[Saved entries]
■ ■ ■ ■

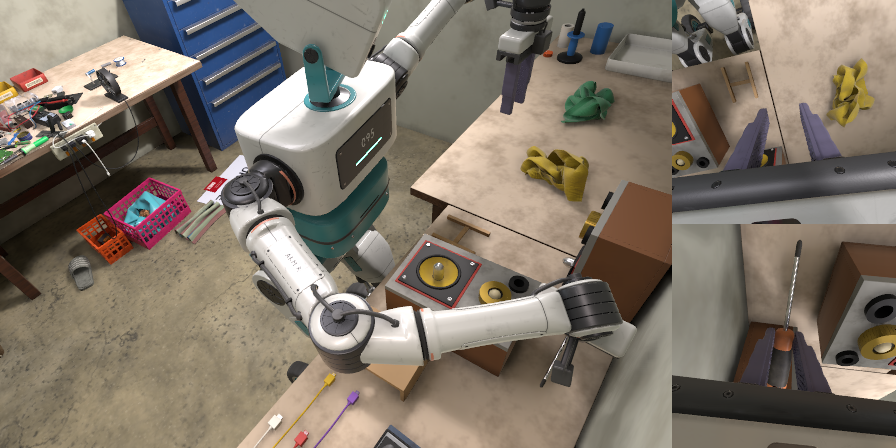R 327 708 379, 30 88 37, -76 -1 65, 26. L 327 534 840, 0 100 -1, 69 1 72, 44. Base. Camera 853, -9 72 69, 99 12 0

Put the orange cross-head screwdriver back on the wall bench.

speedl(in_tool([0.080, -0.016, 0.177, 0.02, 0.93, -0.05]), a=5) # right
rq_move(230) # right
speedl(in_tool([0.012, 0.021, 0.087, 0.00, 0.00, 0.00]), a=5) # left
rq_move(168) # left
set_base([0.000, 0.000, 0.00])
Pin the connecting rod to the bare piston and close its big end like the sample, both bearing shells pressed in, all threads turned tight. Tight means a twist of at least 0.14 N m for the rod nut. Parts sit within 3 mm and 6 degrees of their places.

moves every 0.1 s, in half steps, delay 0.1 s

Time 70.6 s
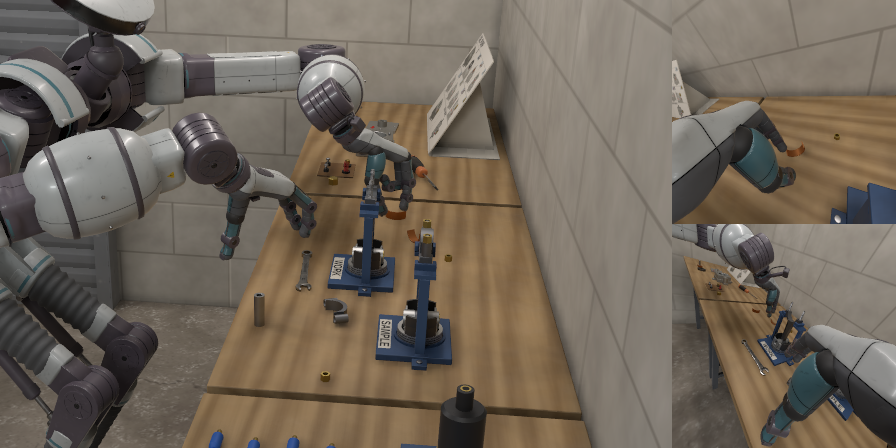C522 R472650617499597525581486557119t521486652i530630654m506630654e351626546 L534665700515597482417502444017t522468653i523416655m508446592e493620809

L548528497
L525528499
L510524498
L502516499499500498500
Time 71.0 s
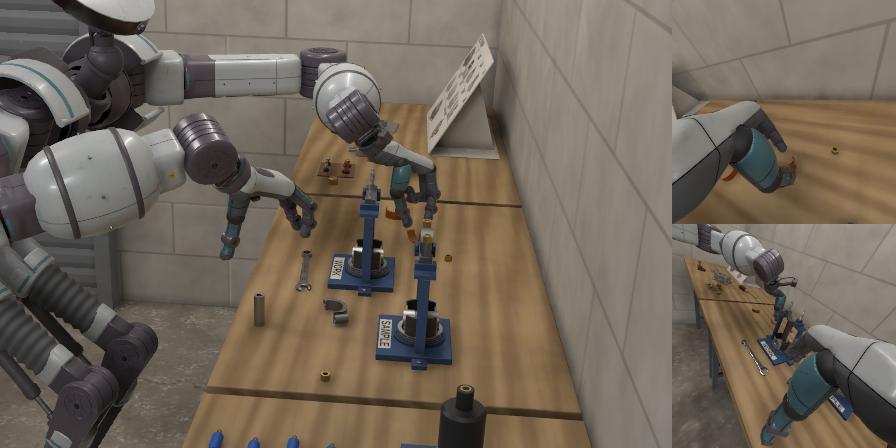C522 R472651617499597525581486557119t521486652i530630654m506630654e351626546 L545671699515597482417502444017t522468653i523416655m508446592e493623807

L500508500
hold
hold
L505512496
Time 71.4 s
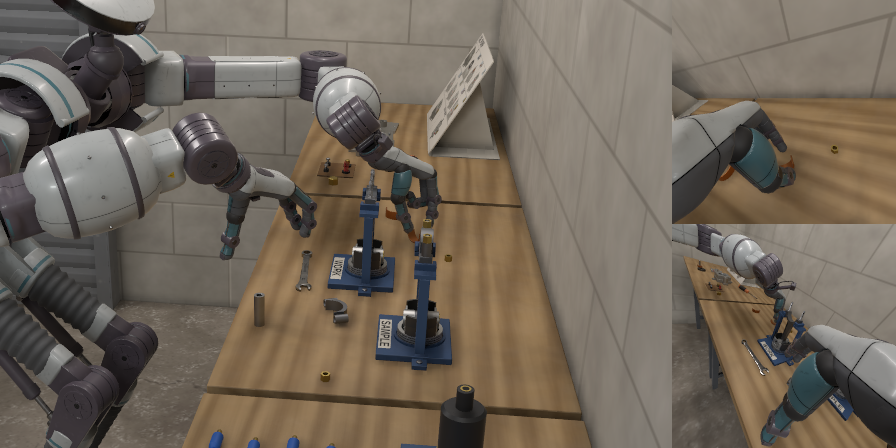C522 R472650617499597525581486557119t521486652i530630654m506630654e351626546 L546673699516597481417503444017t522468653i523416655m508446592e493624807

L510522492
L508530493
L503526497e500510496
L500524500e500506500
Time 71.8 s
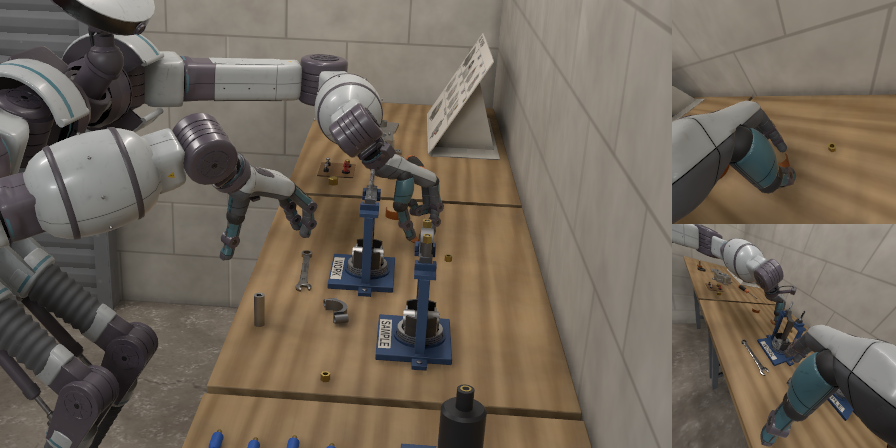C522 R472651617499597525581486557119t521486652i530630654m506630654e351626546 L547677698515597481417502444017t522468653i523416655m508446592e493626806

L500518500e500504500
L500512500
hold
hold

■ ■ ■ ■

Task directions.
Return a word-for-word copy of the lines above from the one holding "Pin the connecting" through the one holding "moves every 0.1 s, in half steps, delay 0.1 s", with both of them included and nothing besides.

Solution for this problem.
Pin the connecting rod to the bare piston and close its big end like the sample, both bearing shells pressed in, all threads turned tight. Tight means a twist of at least 0.14 N m for the rod nut. Parts sit within 3 mm and 6 degrees of their places.

moves every 0.1 s, in half steps, delay 0.1 s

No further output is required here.